Yes, “Dutch libertinism.” The words took my breath away. During the last few days (while, as it happened, I was visiting Amsterdam) I haven’t been able to get them out of my mind. For a self-styled anti-jihadist – who, by the way, I first met three years ago at the Pim Fortuyn Memorial Conference in The Hague – to refer in this way to a man who sacrificed his life for human liberty is, in my view, not only incomprehensible but profoundly despicable. This is, after all, precisely the sort of language that Dutch Muslim leaders hurled at Fortuyn during his lifetime. And in the present case the words were plainly aimed not only at Fortuyn but at me – a writer who, like Fortuyn, that great martyr for freedom, is gay.

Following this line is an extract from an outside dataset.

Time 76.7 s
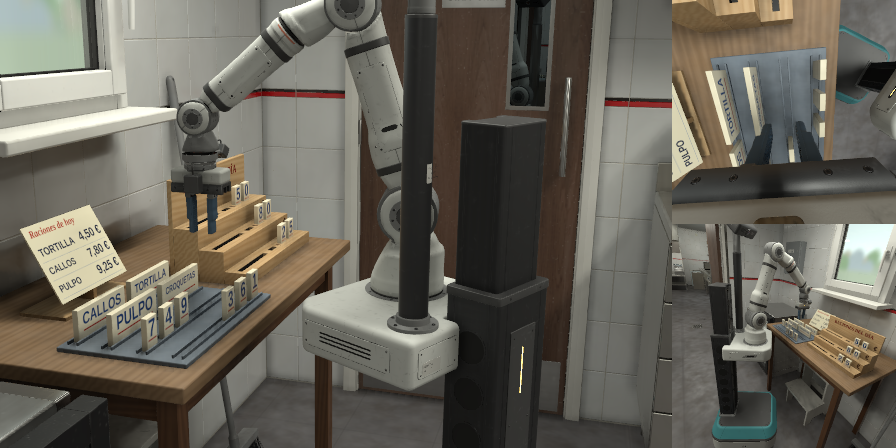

What the hell, one is entitled to wonder, is going on here? Why has Vlaams Belang, of all things, become a veritable sacred cow for so many anti-jihadist writers? And why does at least one of them now take such a staggeringly contemptuous view of Pim Fortuyn? I can’t honestly say that I understand any of it. But I do know this: when writers who represent themselves as champions of liberty start cozying up to distinctly illiberal parties like Vlaams Belang – and when one of those supposed champions of liberty starts to sound uncomfortably like the Islamist enemies of freedom whom he purports to despise – then there’s something terribly wrong, and genuinely evil, afoot.
LGF Watch, more than three years ago:
Shorter Paul Belien
"The only possible alternative to Islamo-fascism is Christo-fascism."
This piece of lunatic drivel scores extra-high on the Irony-Meter thanks to this bit in its last paragraph:We have seen the assassinations of Pim Fortuyn and Theo van Gogh
Pim Fortuyn was a proud, promiscuous homosexual.
Theo van Gogh despised all religions, and was an ardent admirer of Fortuyn.
But according to Bible-bashers like Belien and his fascist friends, secularism, abortion and "hedonism" (a code word for sexual tolerance) are destroying Europe and paving the way for an Islamist takeover.
I don't think either van Gogh or Fortuyn would agree.
(note: Paul Belien is the publisher of the Brussels Journal, and has close ties to Vlaams Belang.)